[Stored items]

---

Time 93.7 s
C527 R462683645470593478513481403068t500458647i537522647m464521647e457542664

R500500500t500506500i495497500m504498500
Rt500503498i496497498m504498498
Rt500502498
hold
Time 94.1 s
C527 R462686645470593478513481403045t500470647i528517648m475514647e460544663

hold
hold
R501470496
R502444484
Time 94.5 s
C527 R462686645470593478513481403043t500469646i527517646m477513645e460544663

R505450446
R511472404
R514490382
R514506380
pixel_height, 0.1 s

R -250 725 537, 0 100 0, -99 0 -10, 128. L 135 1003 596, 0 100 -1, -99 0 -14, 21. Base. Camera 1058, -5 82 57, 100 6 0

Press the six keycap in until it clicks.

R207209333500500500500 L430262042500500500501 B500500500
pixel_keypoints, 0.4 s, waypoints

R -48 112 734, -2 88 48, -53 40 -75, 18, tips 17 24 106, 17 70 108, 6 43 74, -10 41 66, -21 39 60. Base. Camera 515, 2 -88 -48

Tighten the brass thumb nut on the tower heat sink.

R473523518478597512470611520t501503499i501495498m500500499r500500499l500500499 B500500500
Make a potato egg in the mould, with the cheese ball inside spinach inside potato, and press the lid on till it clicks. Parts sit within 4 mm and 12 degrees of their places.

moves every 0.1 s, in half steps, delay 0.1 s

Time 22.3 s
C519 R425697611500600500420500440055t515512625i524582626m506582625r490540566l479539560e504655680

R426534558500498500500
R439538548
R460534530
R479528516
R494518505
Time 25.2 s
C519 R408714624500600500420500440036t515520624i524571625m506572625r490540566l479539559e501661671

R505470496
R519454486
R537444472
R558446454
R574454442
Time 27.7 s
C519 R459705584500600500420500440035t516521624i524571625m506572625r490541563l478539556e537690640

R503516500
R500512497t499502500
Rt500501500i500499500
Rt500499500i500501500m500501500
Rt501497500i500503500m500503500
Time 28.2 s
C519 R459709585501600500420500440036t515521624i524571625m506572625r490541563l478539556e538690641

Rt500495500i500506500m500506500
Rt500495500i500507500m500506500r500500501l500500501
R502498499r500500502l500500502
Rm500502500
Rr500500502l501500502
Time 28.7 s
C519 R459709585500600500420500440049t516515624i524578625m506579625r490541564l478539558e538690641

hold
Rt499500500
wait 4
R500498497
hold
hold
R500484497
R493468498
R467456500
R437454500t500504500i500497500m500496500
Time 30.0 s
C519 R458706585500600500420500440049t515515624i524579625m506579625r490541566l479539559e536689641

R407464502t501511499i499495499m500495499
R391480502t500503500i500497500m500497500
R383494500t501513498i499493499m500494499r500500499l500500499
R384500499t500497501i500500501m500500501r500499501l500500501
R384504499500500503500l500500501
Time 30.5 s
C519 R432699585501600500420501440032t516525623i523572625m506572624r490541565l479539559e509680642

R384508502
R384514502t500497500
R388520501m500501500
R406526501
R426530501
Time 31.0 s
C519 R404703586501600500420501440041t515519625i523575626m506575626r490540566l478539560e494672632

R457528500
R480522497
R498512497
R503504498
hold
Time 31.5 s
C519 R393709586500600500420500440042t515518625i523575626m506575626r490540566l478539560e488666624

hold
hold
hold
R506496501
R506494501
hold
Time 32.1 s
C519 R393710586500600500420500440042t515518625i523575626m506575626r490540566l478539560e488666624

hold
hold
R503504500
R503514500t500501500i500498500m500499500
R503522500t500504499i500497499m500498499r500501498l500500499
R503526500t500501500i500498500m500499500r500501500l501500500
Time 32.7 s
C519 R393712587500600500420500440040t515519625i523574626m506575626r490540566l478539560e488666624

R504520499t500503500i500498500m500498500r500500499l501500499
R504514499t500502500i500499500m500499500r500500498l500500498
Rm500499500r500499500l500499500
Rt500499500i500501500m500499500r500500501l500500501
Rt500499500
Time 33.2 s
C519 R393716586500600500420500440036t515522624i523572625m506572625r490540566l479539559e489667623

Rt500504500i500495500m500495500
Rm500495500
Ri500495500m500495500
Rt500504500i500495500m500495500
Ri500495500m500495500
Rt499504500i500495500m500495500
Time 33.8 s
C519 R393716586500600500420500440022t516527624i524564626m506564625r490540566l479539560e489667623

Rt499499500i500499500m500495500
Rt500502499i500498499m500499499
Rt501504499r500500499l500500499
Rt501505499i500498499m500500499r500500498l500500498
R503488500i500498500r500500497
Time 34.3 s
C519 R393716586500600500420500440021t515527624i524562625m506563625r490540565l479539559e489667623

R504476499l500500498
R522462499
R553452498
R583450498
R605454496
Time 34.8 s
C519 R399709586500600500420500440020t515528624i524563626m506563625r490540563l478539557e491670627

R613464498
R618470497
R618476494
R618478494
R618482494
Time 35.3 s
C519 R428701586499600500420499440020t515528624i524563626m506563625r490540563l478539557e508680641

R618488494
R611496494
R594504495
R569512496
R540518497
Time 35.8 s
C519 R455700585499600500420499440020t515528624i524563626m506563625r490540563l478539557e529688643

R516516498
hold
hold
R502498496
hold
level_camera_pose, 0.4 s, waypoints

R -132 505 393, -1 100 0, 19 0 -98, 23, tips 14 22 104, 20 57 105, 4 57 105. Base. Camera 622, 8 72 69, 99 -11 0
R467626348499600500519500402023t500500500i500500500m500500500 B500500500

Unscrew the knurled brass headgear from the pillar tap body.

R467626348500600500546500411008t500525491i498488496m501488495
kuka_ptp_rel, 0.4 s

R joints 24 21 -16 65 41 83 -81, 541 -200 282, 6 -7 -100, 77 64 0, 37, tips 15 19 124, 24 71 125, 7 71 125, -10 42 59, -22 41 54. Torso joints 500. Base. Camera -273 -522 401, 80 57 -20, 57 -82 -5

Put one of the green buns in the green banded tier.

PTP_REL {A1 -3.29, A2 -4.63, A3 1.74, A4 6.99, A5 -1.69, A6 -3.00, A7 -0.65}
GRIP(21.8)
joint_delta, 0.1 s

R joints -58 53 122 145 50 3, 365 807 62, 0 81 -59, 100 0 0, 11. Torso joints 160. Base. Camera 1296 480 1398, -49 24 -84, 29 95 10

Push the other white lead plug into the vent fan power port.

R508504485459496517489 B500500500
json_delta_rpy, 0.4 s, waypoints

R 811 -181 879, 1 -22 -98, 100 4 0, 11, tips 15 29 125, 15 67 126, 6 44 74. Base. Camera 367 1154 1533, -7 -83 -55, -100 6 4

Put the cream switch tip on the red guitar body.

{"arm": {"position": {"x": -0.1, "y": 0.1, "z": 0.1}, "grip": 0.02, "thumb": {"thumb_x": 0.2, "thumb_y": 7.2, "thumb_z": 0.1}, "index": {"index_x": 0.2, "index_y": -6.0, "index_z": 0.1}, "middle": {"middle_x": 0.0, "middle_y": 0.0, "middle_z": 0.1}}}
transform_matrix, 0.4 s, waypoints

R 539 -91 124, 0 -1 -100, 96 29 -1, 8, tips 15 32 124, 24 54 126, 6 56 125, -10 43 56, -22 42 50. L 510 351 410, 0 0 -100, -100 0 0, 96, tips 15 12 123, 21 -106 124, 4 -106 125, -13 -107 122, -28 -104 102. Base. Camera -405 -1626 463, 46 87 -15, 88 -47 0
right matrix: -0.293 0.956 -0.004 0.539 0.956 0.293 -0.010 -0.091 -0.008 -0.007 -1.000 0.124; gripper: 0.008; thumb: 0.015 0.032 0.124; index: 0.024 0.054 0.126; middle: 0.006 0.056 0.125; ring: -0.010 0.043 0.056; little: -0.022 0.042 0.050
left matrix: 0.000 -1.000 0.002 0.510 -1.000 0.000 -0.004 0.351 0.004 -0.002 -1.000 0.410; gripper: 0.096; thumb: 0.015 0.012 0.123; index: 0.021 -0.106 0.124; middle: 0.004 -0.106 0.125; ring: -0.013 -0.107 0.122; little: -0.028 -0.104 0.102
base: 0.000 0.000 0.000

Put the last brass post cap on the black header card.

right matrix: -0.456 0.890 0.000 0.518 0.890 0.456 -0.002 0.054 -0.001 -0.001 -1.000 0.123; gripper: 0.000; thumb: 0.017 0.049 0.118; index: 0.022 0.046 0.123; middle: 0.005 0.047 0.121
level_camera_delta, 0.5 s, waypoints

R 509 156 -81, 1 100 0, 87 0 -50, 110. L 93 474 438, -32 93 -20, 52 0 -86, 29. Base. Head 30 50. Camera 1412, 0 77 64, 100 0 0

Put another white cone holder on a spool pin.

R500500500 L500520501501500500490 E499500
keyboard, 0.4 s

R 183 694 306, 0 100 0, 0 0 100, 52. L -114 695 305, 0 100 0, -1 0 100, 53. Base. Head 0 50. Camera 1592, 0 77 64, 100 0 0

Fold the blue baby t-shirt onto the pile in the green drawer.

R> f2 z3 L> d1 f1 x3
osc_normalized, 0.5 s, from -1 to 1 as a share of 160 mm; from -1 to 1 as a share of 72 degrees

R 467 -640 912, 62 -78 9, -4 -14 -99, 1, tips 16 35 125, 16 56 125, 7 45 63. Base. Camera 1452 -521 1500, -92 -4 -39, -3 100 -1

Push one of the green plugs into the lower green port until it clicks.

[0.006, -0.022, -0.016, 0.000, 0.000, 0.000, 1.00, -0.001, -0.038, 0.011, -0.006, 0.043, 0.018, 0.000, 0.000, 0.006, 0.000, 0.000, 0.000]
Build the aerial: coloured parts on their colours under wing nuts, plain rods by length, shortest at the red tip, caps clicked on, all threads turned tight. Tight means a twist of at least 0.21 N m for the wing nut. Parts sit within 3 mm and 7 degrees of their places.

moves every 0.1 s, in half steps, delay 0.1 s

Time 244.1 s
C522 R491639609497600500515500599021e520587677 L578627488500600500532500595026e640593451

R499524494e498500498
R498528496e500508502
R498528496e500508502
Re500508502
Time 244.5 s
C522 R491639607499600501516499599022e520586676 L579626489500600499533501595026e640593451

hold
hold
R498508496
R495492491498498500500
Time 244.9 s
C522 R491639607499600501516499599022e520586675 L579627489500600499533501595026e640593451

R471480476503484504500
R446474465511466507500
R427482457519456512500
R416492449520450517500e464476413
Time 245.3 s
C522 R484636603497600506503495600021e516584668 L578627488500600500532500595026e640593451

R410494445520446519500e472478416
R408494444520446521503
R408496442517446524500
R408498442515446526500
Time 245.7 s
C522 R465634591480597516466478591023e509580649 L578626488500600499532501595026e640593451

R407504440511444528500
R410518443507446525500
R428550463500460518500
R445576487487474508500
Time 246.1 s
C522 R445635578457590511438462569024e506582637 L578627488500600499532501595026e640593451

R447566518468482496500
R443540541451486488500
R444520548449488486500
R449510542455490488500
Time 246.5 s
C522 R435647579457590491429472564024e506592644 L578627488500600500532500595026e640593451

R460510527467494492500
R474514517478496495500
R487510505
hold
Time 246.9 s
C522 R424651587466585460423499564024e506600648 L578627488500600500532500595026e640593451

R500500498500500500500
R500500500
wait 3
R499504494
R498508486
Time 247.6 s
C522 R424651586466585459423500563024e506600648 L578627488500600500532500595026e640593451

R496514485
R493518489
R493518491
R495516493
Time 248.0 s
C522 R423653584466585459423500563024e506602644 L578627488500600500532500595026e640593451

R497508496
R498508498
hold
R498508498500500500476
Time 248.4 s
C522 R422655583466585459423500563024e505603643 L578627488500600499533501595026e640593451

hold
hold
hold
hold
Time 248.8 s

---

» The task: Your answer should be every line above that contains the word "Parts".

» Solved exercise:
Make a potato egg in the mould, with the cheese ball inside spinach inside potato, and press the lid on till it clicks. Parts sit within 4 mm and 12 degrees of their places.
Build the aerial: coloured parts on their colours under wing nuts, plain rods by length, shortest at the red tip, caps clicked on, all threads turned tight. Tight means a twist of at least 0.21 N m for the wing nut. Parts sit within 3 mm and 7 degrees of their places.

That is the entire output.